Download or read book House documents written by and published by . This book was released on 1891 with total page 1272 pages. Available in PDF, EPUB and Kindle. Book excerpt:
Download or read book The San Juan Chama Project written by Leah S. Glaser and published by . This book was released on 1998 with total page 38 pages. Available in PDF, EPUB and Kindle. Book excerpt:
Download or read book The U S Mexico Transborder Region written by Carlos G. Vélez-Ibáñez and published by University of Arizona Press. This book was released on 2017-04-11 with total page 409 pages. Available in PDF, EPUB and Kindle. Book excerpt: "One of the most complete collections of essays on U.S.-Mexico border studies"--Provided by publisher.
Download or read book Beliefs and Holy Places written by James S. Griffith and published by University of Arizona Press. This book was released on 1993-09-01 with total page 242 pages. Available in PDF, EPUB and Kindle. Book excerpt: The region once known as Pimer’a AltaÑnow southern Arizona and northern SonoraÑhas for more than three centuries been a melting pot for the beliefs of native Tohono O'odham and immigrant Yaquis and those of colonizing Spaniards and Mexicans. One need look no further than the roadside crosses along desert highways or the diversity of local celebrations to sense the richness of this cultural commingling. Folklorist Jim Griffith has lived in the Pimer’a Alta for more than thirty years, visiting its holy places and attending its fiestas, and has uncovered a background of belief, tradition, and history lying beneath the surface of these cultural expressions. In Beliefs and Holy Places, he reveals some of the supernaturally sanctioned relationships that tie people to places within that region, describing the cultural and religious meanings of locations and showing how bonds between people and places have in turn created relationships between places, a spiritual geography undetectable on physical maps. Throughout the book, Griffith shows how culture moves from legend to art to belief to practice, all the while serving as a dynamic link between past and future. Now as the desert gives way to newcomers, Griffith's book offers visitors and residents alike a rare opportunity to share in these rich traditions.

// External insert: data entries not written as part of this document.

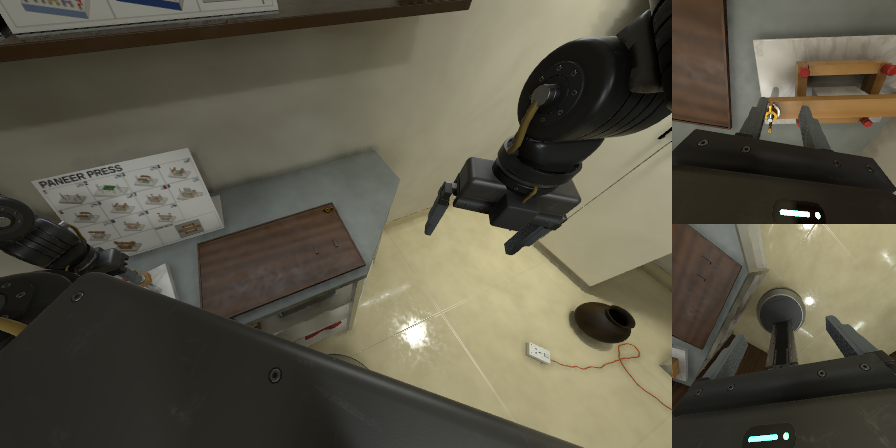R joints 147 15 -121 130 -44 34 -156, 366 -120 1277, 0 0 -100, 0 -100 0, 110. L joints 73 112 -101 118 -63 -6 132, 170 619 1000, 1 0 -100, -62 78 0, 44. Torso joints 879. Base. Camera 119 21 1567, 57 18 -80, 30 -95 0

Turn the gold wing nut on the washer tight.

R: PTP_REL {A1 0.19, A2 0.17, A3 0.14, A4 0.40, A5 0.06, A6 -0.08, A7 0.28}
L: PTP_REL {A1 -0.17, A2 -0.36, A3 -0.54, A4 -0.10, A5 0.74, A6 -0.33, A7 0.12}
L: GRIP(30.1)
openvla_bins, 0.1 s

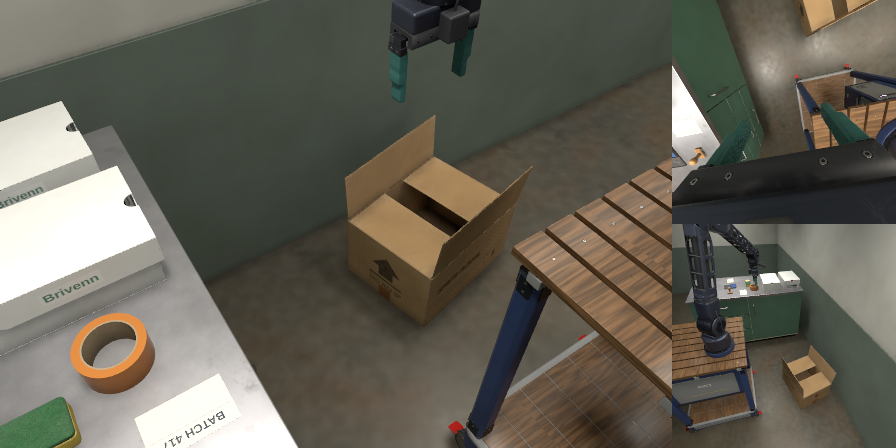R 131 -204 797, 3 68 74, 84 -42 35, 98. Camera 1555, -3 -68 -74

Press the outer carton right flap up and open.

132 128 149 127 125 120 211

Download or read book Hecho a Mano written by James S. Griffith and published by University of Arizona Press. This book was released on 2015-09-19 with total page 152 pages. Available in PDF, EPUB and Kindle. Book excerpt: Arts as intimate as a piece of needlework or a home altar. Arts as visible as decorative iron, murals, and low riders. Through such arts, members of Tucson's Mexican American community contribute much of the cultural flavor that defines the city to its residents and to the outside world. Now Tucson folklorist Jim Griffith celebrates these public and private artistic expressions and invites us to meet the people who create them. Josefina Lizárraga learned to make paper flowers as a girl in her native state of Nayarit, Mexico, and ensures that this delicate art is not lost. Ornamental blacksmith William Flores runs the oldest blacksmithing business in town, a living link with an earlier Tucson. Ramona Franco's family has maintained an elaborate altar to Our Lady of Guadalupe for three generations. Signmaker Paul Lira, responsible for many of Tucson's most interesting signs, brings to his work a thoroughly mexicano sense of aesthetics and humor. Muralists David Tineo and Luis Mena proclaim Mexican cultural identity in their work and carry on a tradition that has blossomed in the last twenty years. Featuring a foreword by Tucson author Patricia Preciado Martin and a spectacular gallery of photographs, many by Pulitzer prize-winning photographer José Galvez, this remarkable book offers a close-up view of a community rich with tradition and diverse artistic expression. Hecho a Mano is a piñata bursting with unexpected treasures that will inspire and inform anyone with an interest in folk art or Mexican American culture.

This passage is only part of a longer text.